The seniority mix tells a story about where AI teams are in their maturity. Entry-level roles (112) are outnumbered by mid-level (1,798) and senior (1,516) positions, reflecting that most companies are past the 'build a team from scratch' phase and need experienced engineers who can ship production systems. Leadership roles (Director, VP, C-Level) total 397 positions, representing the bottleneck between technical execution and organizational strategy.
Remote work availability sits at 15% of all AI roles (590 positions), with 3,217 requiring on-site or hybrid attendance. The remote share has stabilized after the post-pandemic correction. Senior and specialized roles (Research Scientist, ML Architect) are more likely to be remote-eligible than entry-level positions, partly because experienced hires have more negotiating power and partly because these roles require less hands-on mentorship.
AI compensation is structured in clear tiers. The market median sits at $200,100. Top-quartile roles start at $253,500, and the 90th percentile reaches $307,500. These figures include base salary with disclosed compensation. Total compensation (including equity, bonuses, and sign-on) runs 20-40% higher at companies that offer those components.
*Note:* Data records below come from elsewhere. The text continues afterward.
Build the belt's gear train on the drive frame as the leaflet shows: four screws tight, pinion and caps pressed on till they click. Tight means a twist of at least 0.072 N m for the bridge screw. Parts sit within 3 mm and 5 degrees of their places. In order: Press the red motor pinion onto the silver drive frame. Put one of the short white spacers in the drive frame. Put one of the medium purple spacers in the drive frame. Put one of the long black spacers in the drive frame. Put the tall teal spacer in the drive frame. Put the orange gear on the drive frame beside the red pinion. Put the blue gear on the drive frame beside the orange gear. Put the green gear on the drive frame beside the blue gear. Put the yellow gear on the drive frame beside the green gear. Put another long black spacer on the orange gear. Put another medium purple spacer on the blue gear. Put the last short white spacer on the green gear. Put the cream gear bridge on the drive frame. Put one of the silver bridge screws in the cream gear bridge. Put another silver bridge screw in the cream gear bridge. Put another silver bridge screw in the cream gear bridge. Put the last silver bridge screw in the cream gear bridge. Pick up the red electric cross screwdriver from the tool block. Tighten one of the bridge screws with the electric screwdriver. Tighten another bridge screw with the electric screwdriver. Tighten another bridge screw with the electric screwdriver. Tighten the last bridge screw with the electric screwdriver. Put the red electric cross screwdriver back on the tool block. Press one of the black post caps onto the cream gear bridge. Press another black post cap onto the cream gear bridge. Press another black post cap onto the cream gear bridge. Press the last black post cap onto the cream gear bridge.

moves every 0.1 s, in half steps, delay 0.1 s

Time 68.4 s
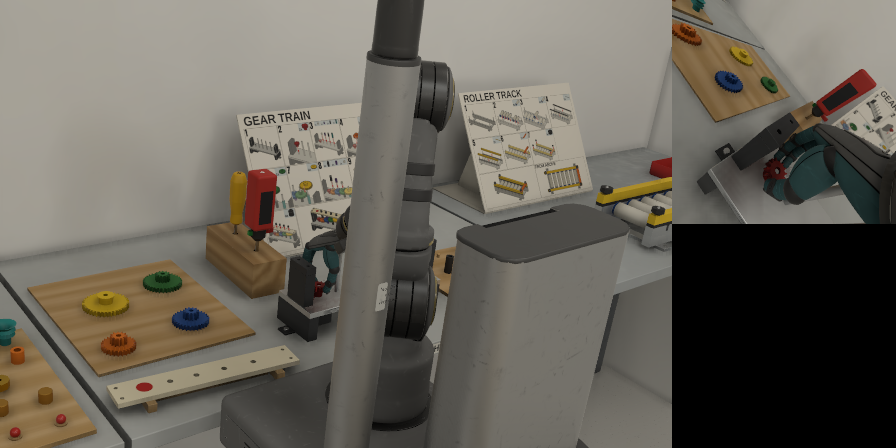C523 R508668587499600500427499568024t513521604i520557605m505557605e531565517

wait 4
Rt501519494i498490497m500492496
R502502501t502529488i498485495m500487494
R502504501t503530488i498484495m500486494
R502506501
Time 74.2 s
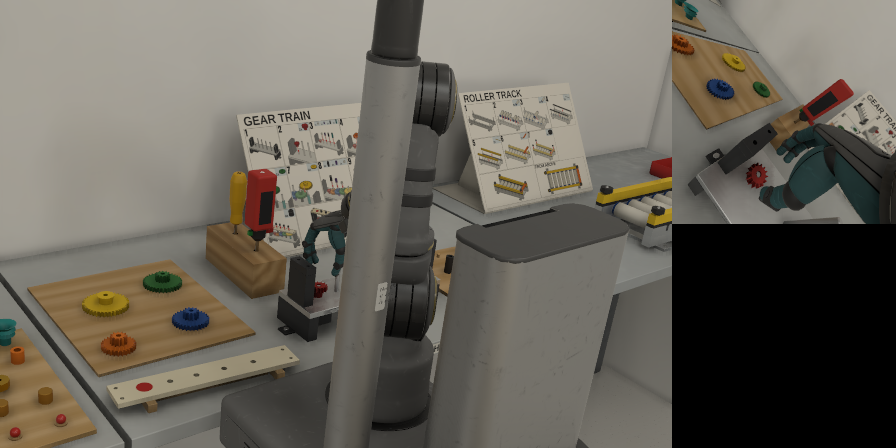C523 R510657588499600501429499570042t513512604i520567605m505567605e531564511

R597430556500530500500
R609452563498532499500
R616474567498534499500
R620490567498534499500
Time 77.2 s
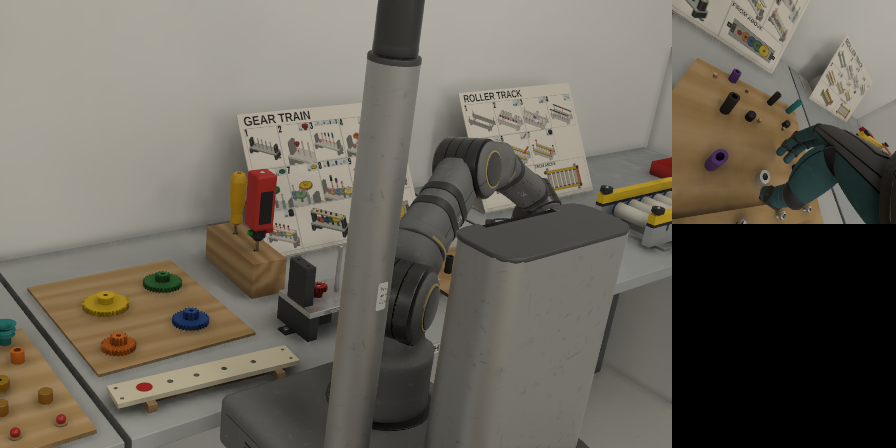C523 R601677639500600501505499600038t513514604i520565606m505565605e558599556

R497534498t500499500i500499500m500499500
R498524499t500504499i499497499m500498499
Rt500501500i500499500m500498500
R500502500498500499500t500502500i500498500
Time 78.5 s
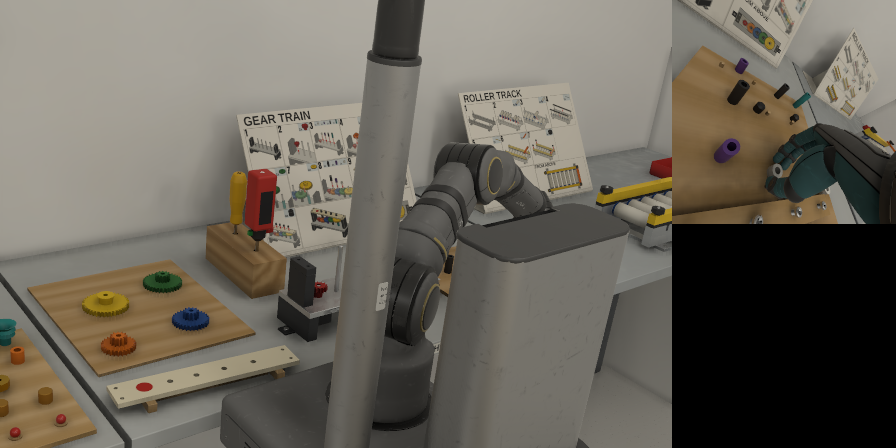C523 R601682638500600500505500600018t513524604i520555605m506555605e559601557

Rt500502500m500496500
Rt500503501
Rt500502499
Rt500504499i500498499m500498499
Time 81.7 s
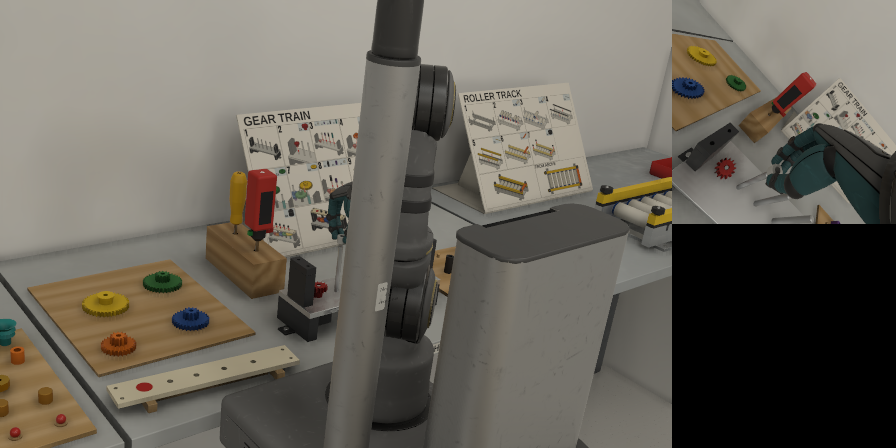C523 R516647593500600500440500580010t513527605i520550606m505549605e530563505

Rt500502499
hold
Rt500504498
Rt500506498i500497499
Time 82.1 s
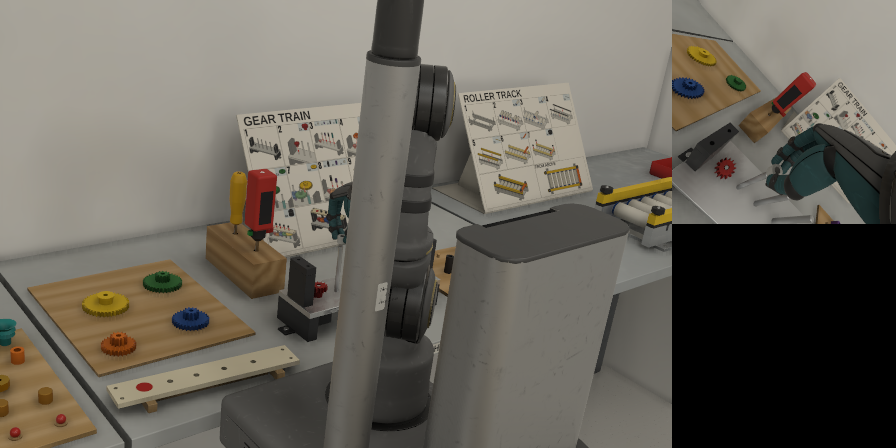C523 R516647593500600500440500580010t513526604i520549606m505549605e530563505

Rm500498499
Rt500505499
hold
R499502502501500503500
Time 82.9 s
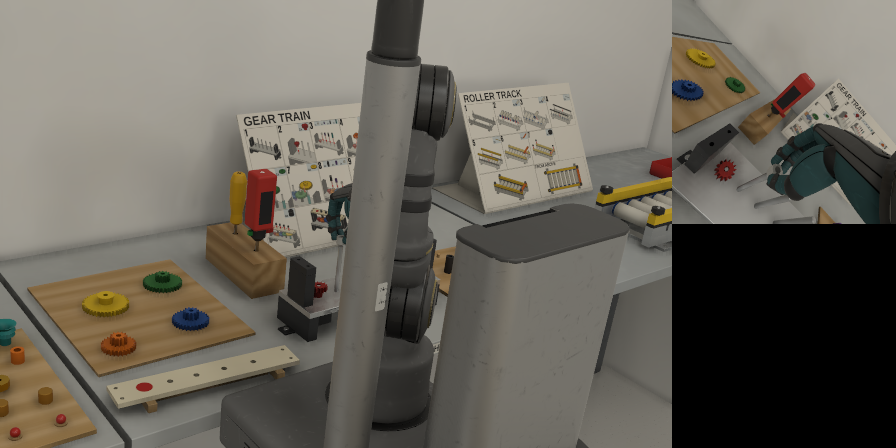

Category matters for compensation. AI Engineering Manager roles lead at $275,000 median, while Prompt Engineer roles sit at $140,000. The spread between highest and lowest-paying categories reflects the premium on specialized technical skills versus broader analytical roles.
The most in-demand skills across all AI postings: Python (1,979 postings), Aws (1,190 postings), Azure (899 postings), Rag (839 postings), Gcp (726 postings), Pytorch (595 postings), Prompt Engineering (595 postings), Claude (540 postings). Python dominates, appearing in the vast majority of role descriptions regardless of category. Cloud platform experience (AWS, GCP, Azure) is the second most common requirement. The newer entrants to the top skills list (RAG, vector databases, LLM APIs) reflect the shift from traditional ML toward generative AI applications.